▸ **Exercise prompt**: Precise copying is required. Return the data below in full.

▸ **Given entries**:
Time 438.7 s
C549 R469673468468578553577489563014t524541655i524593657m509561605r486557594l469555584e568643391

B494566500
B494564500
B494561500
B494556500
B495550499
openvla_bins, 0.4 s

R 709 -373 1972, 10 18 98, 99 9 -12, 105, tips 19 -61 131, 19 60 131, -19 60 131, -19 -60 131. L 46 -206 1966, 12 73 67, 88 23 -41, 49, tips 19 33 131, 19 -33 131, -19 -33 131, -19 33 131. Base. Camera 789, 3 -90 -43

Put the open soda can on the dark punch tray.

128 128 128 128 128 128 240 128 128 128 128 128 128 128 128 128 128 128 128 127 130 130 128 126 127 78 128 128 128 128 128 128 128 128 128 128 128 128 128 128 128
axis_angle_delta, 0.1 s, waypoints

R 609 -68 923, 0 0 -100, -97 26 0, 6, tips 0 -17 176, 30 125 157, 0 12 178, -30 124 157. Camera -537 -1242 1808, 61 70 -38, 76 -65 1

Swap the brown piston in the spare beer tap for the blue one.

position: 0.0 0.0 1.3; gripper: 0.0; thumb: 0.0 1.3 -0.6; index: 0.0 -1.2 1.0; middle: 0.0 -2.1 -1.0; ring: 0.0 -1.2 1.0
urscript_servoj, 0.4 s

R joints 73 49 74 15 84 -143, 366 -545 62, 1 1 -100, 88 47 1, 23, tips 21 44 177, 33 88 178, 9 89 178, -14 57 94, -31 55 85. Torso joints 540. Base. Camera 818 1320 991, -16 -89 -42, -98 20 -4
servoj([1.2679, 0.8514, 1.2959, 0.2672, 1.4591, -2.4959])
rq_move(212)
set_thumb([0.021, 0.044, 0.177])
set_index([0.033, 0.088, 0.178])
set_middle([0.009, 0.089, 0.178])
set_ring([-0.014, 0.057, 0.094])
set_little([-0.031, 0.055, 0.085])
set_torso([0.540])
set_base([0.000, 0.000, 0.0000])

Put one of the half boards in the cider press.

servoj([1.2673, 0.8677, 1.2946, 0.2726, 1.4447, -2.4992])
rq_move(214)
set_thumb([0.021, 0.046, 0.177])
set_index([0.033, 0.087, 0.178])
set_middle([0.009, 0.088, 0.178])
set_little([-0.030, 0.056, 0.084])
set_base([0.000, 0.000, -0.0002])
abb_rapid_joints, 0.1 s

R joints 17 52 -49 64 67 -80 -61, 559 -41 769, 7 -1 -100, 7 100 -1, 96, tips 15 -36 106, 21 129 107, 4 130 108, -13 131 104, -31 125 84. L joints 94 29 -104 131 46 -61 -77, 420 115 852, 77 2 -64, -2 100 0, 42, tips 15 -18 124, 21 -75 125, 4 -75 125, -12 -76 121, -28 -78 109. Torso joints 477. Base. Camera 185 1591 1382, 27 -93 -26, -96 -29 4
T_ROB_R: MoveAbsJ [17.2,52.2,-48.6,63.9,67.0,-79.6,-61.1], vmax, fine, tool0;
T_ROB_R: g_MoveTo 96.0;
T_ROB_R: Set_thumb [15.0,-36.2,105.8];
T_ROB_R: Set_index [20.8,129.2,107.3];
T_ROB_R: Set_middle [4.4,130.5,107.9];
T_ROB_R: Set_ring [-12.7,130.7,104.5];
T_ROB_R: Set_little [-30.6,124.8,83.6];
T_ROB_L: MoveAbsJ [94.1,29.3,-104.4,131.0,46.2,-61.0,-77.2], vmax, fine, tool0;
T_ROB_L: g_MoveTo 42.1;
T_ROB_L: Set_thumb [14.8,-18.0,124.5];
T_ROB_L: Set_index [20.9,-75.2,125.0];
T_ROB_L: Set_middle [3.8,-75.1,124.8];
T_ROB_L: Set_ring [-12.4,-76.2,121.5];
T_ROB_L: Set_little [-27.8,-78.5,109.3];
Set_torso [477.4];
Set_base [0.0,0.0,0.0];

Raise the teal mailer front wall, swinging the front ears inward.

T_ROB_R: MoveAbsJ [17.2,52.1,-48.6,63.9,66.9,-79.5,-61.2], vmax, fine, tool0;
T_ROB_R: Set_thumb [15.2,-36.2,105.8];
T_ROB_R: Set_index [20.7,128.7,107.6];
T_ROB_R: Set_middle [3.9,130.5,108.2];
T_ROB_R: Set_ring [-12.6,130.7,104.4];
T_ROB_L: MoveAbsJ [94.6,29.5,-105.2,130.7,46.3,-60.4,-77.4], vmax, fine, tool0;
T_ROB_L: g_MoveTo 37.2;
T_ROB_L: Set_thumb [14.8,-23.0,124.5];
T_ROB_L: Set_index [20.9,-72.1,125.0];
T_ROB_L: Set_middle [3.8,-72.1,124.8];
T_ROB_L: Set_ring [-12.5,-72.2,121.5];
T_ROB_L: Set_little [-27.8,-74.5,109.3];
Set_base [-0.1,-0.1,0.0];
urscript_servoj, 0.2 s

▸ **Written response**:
Time 438.7 s
C549 R469673468468578553577489563014t524541655i524593657m509561605r486557594l469555584e568643391

B494566500
B494564500
B494561500
B494556500
B495550499
openvla_bins, 0.4 s

R 709 -373 1972, 10 18 98, 99 9 -12, 105, tips 19 -61 131, 19 60 131, -19 60 131, -19 -60 131. L 46 -206 1966, 12 73 67, 88 23 -41, 49, tips 19 33 131, 19 -33 131, -19 -33 131, -19 33 131. Base. Camera 789, 3 -90 -43

Put the open soda can on the dark punch tray.

128 128 128 128 128 128 240 128 128 128 128 128 128 128 128 128 128 128 128 127 130 130 128 126 127 78 128 128 128 128 128 128 128 128 128 128 128 128 128 128 128
axis_angle_delta, 0.1 s, waypoints

R 609 -68 923, 0 0 -100, -97 26 0, 6, tips 0 -17 176, 30 125 157, 0 12 178, -30 124 157. Camera -537 -1242 1808, 61 70 -38, 76 -65 1

Swap the brown piston in the spare beer tap for the blue one.

position: 0.0 0.0 1.3; gripper: 0.0; thumb: 0.0 1.3 -0.6; index: 0.0 -1.2 1.0; middle: 0.0 -2.1 -1.0; ring: 0.0 -1.2 1.0
urscript_servoj, 0.4 s

R joints 73 49 74 15 84 -143, 366 -545 62, 1 1 -100, 88 47 1, 23, tips 21 44 177, 33 88 178, 9 89 178, -14 57 94, -31 55 85. Torso joints 540. Base. Camera 818 1320 991, -16 -89 -42, -98 20 -4
servoj([1.2679, 0.8514, 1.2959, 0.2672, 1.4591, -2.4959])
rq_move(212)
set_thumb([0.021, 0.044, 0.177])
set_index([0.033, 0.088, 0.178])
set_middle([0.009, 0.089, 0.178])
set_ring([-0.014, 0.057, 0.094])
set_little([-0.031, 0.055, 0.085])
set_torso([0.540])
set_base([0.000, 0.000, 0.0000])

Put one of the half boards in the cider press.

servoj([1.2673, 0.8677, 1.2946, 0.2726, 1.4447, -2.4992])
rq_move(214)
set_thumb([0.021, 0.046, 0.177])
set_index([0.033, 0.087, 0.178])
set_middle([0.009, 0.088, 0.178])
set_little([-0.030, 0.056, 0.084])
set_base([0.000, 0.000, -0.0002])
abb_rapid_joints, 0.1 s

R joints 17 52 -49 64 67 -80 -61, 559 -41 769, 7 -1 -100, 7 100 -1, 96, tips 15 -36 106, 21 129 107, 4 130 108, -13 131 104, -31 125 84. L joints 94 29 -104 131 46 -61 -77, 420 115 852, 77 2 -64, -2 100 0, 42, tips 15 -18 124, 21 -75 125, 4 -75 125, -12 -76 121, -28 -78 109. Torso joints 477. Base. Camera 185 1591 1382, 27 -93 -26, -96 -29 4
T_ROB_R: MoveAbsJ [17.2,52.2,-48.6,63.9,67.0,-79.6,-61.1], vmax, fine, tool0;
T_ROB_R: g_MoveTo 96.0;
T_ROB_R: Set_thumb [15.0,-36.2,105.8];
T_ROB_R: Set_index [20.8,129.2,107.3];
T_ROB_R: Set_middle [4.4,130.5,107.9];
T_ROB_R: Set_ring [-12.7,130.7,104.5];
T_ROB_R: Set_little [-30.6,124.8,83.6];
T_ROB_L: MoveAbsJ [94.1,29.3,-104.4,131.0,46.2,-61.0,-77.2], vmax, fine, tool0;
T_ROB_L: g_MoveTo 42.1;
T_ROB_L: Set_thumb [14.8,-18.0,124.5];
T_ROB_L: Set_index [20.9,-75.2,125.0];
T_ROB_L: Set_middle [3.8,-75.1,124.8];
T_ROB_L: Set_ring [-12.4,-76.2,121.5];
T_ROB_L: Set_little [-27.8,-78.5,109.3];
Set_torso [477.4];
Set_base [0.0,0.0,0.0];

Raise the teal mailer front wall, swinging the front ears inward.

T_ROB_R: MoveAbsJ [17.2,52.1,-48.6,63.9,66.9,-79.5,-61.2], vmax, fine, tool0;
T_ROB_R: Set_thumb [15.2,-36.2,105.8];
T_ROB_R: Set_index [20.7,128.7,107.6];
T_ROB_R: Set_middle [3.9,130.5,108.2];
T_ROB_R: Set_ring [-12.6,130.7,104.4];
T_ROB_L: MoveAbsJ [94.6,29.5,-105.2,130.7,46.3,-60.4,-77.4], vmax, fine, tool0;
T_ROB_L: g_MoveTo 37.2;
T_ROB_L: Set_thumb [14.8,-23.0,124.5];
T_ROB_L: Set_index [20.9,-72.1,125.0];
T_ROB_L: Set_middle [3.8,-72.1,124.8];
T_ROB_L: Set_ring [-12.5,-72.2,121.5];
T_ROB_L: Set_little [-27.8,-74.5,109.3];
Set_base [-0.1,-0.1,0.0];
urscript_servoj, 0.2 s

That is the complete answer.